As soon as you know the date and location of your booth, start spreading the word. An announcement in the bulletin or on the church website is a good place to start, but there are other things you can do to create curiosity:

  • Social media posts that invite people to explore their spending habits and start to imagine how fair trade can fit into them
  • Flyers that list different types of products with fair trade equivalents that viewers may already have in their homes
  • Short videos that can be aired at the beginning of service that alert congregants to the event and how they can get involved

Offer Free Samples

People love to try things out before they commit to a purchase. Offering free samples of fair-trade products is a great idea for your booth, but it can also help you find interested volunteers. In the weeks leading up to the event, get permission to serve fair-trade coffee, tea and snacks during the social time before and after church services. That may be all it takes to whet the right people's appetites for becoming full-fledged advocates.

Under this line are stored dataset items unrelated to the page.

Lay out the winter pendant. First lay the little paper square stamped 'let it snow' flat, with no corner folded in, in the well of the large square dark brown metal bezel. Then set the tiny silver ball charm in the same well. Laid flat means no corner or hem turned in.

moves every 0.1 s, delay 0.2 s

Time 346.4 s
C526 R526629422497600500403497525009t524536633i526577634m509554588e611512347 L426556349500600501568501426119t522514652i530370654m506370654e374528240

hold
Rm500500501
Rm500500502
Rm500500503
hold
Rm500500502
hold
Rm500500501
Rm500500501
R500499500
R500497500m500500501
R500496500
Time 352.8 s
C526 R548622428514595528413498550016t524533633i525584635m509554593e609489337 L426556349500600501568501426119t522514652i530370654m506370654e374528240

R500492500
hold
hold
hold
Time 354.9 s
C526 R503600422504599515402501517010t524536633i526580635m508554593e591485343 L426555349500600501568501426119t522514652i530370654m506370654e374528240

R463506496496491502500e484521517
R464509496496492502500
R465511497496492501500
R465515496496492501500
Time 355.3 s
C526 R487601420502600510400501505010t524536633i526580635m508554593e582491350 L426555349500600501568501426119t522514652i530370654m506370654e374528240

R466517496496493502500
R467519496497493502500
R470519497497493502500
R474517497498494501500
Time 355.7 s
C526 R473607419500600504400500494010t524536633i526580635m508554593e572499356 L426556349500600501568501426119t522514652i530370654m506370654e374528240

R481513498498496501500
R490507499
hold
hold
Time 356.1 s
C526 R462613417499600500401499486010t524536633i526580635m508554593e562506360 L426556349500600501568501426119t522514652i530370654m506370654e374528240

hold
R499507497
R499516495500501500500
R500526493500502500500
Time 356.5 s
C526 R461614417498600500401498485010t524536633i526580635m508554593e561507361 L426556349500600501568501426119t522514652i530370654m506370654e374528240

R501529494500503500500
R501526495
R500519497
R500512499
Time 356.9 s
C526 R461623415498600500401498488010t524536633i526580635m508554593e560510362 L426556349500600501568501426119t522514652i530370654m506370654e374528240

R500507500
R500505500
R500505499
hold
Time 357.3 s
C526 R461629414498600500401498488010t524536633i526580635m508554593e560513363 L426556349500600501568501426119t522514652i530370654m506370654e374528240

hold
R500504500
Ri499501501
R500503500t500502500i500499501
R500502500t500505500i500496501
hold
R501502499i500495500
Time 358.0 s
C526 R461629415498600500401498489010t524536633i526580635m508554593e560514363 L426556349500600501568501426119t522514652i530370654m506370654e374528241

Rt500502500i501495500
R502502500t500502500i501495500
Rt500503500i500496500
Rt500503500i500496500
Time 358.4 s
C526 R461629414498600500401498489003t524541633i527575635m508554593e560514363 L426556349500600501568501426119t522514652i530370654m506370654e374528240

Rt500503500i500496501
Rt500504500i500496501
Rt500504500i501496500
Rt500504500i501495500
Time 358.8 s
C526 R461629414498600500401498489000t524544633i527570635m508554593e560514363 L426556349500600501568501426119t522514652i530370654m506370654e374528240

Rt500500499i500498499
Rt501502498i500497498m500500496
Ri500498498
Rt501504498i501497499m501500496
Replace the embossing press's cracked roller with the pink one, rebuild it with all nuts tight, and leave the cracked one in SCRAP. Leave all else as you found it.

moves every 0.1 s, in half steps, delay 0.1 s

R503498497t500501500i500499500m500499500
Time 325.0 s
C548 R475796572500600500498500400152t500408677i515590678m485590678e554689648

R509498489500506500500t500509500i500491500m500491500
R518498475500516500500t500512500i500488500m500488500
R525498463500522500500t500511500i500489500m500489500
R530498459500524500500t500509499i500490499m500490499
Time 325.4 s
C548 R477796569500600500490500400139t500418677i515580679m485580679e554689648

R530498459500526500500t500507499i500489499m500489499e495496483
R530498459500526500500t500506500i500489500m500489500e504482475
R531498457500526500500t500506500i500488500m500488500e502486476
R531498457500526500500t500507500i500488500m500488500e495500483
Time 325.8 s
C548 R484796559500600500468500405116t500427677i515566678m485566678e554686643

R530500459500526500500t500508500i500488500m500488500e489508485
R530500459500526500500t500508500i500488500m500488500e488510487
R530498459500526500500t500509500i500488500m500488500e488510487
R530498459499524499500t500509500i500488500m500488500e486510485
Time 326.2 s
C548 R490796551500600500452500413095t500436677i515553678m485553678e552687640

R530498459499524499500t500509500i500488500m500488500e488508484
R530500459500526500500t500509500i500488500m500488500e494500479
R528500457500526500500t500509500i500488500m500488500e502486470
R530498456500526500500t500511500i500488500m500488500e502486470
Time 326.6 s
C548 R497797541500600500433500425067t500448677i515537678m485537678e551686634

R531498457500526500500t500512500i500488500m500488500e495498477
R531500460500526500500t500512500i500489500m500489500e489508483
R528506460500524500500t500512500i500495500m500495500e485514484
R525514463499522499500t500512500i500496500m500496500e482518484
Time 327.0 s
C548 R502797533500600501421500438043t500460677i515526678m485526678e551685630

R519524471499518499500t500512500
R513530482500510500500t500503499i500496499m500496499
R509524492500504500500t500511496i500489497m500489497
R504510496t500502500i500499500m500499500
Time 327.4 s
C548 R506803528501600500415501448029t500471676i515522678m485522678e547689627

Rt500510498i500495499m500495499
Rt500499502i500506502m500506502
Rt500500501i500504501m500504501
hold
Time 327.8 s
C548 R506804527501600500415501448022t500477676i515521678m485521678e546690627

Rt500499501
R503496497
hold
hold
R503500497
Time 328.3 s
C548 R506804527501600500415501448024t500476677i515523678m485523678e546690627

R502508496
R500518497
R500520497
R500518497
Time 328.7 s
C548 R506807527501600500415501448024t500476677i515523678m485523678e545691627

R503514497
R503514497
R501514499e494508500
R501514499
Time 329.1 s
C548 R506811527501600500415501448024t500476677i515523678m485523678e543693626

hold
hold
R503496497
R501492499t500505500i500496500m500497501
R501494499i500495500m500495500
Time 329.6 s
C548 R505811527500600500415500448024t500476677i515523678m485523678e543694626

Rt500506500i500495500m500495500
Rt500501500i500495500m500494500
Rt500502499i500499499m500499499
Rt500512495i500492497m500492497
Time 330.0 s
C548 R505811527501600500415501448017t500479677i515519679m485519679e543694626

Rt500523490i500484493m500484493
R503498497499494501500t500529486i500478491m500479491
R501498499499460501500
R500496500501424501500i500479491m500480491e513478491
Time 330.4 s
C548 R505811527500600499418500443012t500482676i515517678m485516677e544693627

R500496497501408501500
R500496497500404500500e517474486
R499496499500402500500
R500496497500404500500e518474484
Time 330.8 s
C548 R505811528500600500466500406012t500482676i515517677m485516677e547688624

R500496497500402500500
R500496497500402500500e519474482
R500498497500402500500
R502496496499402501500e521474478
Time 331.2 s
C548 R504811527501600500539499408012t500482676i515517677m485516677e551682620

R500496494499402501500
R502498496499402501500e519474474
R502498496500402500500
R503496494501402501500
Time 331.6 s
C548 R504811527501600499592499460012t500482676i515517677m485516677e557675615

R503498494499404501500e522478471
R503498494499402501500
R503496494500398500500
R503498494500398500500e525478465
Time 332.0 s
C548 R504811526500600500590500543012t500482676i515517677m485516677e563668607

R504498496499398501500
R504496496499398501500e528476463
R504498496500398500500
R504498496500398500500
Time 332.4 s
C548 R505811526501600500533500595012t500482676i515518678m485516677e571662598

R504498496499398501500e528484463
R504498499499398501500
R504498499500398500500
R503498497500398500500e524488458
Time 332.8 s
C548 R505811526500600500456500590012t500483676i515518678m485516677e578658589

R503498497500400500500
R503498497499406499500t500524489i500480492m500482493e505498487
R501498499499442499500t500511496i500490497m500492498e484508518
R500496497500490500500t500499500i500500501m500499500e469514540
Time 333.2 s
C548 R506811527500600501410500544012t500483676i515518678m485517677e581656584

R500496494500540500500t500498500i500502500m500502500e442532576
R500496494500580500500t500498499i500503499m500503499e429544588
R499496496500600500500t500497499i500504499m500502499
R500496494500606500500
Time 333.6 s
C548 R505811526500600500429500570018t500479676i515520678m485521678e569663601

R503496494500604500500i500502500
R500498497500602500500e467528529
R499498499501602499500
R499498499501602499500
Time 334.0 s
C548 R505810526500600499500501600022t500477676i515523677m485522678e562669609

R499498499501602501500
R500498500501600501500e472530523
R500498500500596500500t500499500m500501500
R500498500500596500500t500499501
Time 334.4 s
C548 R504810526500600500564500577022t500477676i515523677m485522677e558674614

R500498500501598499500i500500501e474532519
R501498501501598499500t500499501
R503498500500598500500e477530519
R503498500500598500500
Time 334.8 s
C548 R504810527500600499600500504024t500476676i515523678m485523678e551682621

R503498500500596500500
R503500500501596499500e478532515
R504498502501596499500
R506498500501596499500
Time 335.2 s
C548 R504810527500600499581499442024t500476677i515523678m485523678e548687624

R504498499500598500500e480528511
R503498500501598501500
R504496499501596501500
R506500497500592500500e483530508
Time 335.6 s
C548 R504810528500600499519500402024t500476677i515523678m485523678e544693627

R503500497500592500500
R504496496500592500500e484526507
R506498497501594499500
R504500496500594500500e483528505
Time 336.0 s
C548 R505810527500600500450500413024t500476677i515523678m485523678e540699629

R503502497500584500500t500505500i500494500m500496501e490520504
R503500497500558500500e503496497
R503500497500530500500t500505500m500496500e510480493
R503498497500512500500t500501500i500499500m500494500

When you are setting up your booth, designate a spot for samples. You don't need to offer a wide variety. In fact, you may choose to focus on one product, such as coffee, chocolate or dried fruits. Make sure the samples are clearly marked and strategically placed so that it will be easy to engage in conversation with visitors while they enjoy the treats.

Create an Organized Display

The rest of your booth can be comprised of products, informational materials or a combination of both. Most coffee and tea lovers already have their favorite choices, so if you want them to try something new, you need to give them a compelling reason to do so. You should have pamphlets or brochures they can take with them and peruse on their own. If the event allows you to sell products, it's a good idea to have a few items they can choose from. The easier you make it to try new products, the more likely they are to make the switch.

Designate Knowledgeable Volunteers

While many people will read the materials they take away from your booth, they'll be more inclined to remember to do so if the people working the event are enthusiastic and knowledgeable about fair trade and its importance. Before the day of the event, go over various talking points with your team. Search for educational materials you can review together to make sure you're all on the same page. It's also a good idea to take turns practicing a general spiel with each other so that everyone is comfortable with the material before the day of the event arrives.

The principles of fair trade mirror many of the ethical convictions of people of faith worldwide. Hosting a successful fair-trade booth at your church or a community event gives those who share your values a solid way to put them into practice.